ROANOKE TIMES

                         Roanoke Times
                 Copyright (c) 1995, Landmark Communications, Inc.

DATE: SATURDAY, January 21, 1995                   TAG: 9501230061
SECTION: NATL/INTL                    PAGE: A-1   EDITION: METRO 
SOURCE: Knight-Ridder/Tribune
DATELINE: WASHINGTON                                LENGTH: Medium


GINGRICH: `THEY'LL DO ANYTHING TO STOP US'

House Speaker Newt Gingrich, enraged over persistent questions about his ethics, lashed out at his critics Friday and decried the capital as a ``sick'' place where Democrats and the news media conspire against him.

``They will do anything to stop us. They will use any tool. There is no grotesquery, no distortion, no dishonesty too great for them to come after us ...

``This city is going to be a mean, tough, hard city,'' the Georgia Republican told the winter meeting of the Republican National Committee.

He said he is a target of unfair personal attacks because he threatens the Washington status quo, first by challenging the ethics of other members of Congress and now as the leader of a conservative revolution aiming to dismantle the capital bureaucracy.

``I am a genuine revolutionary,'' he said. ``They are the genuine reactionaries. We are going to change their world.''

His remarks drew thunderous applause and yelps of joy from a room full of Republicans who feel they owe him for delivering them to the promised land of majority control in Congress after a 40-year exile.

When he walked into the room, 50 minutes late, flashbulbs popped and people crowded into the aisles to be near him. His cause is their cause, his enemies their enemies.

Just days after first lady Hillary Clinton hosted Gingrich and his mother on a personal tour of the White House, Gingrich used questions about the first lady's $100,000 profit from a $1,000 cattle investment to contrast his decision to abandon a controversial $4.5 million book advance.

``I know there are important Democrats in this city who would have automatically turned down $4.5 million,'' he said sarcastically. ``They'd have said, `I can make too much money in cattle futures.'''

The reference to her profits sparked yells of support and a standing ovation.

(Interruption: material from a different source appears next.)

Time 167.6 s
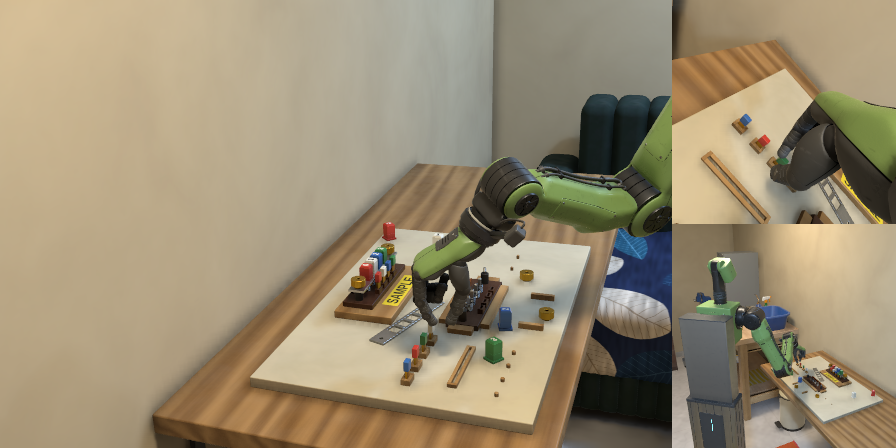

He turned his sights on the new chairman of the Democratic National Committee, Sen. Chris Dodd, D-Conn., who said earlier Friday that Gingrich ``would not have given up the $4.5 million deal, had it not been exposed.''

Why, Gingrich asked, does Dodd question only the Republican speaker's ethics, while ignoring ethical questions facing top Democrats such as Hillary Clinton, Commerce Secretary Ron Brown, Housing and Urban Development Secretary Henry Cisneros, former Agriculture Secretary Mike Espy and former Deputy Attorney General Webster Hubbell.

``You have many ethics opportunities,'' Gingrich said.

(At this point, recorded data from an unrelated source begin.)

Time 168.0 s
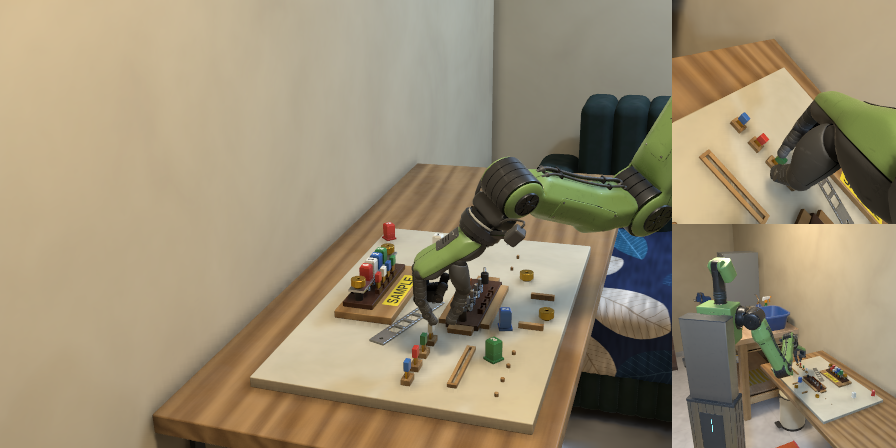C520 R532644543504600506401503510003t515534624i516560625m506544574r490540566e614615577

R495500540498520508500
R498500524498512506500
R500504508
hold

He cast himself as a bipartisan and often lone voice for ethics in Washington - who has questioned the ethics of Republicans as well as Democrats - and suggested he is now the target of retribution.

One of those agents of revenge, he said, is Rep. Barney Frank, D-Mass., among Gingrich's most outspoken critics. In 1990, Gingrich moved, unsuccessfully, to have Frank censured by the House for hiring a male prostitute. Frank ultimately was reprimanded, a lesser House punishment.

``Barney Frank hates me,'' he said.

``When I see him in a newspaper talking about me being intellectually dishonest, I am sickened by a press corps that would report it.''

And he noted how, when he filed ethics charges against former Speaker Jim Wright, D-Texas, Wright's top aide filed 10 ethics charges against Gingrich and his wife. They had to spend $145,000 to defend themselves, he said.

In the end, Wright resigned in disgrace.

``Jim Wright was a crook,'' he said, though Wright was never charged with or convicted of a crime.

The only charge substantiated against Gingrich, he said, was the relatively minor one that he failed to disclose that he had co-signed a loan for his sister.

``Every single charge was a lie,'' he said.

To deal with one of the current ethics complaints, about contributions to a college course Gingrich teaches, 10 holdover members of the House Ethics Committee were named Friday to investigate. Gingrich helped work out the arrangement in an effort to avoid a conflict of interest.

The conflict problem is related to the complaint by former Democratic Rep. Ben Jones, the Georgian defeated by Gingrich in the November election. Jones said improper tax deductible donations were used to finance a politically oriented college course taught by Gingrich at a private Georgia college. The contributions went to a nonprofit foundation that, according to Jones, has strong ties to Gingrich's conservative political action committee.

The committee will consist of five Republicans and five Democrats, all of them members of the Ethics Committee in the last Congress. It also may end up investigating Gingrich's book deal with a publishing firm owned by media magnate Rupert Murdoch.

However, there could be conflict questions involving two Republican appointees - Reps. Porter Goss of Florida and Jim Bunning of Kentucky - who either donated to or accepted contributions from the PAC.

The Associated Press contributed information to this story.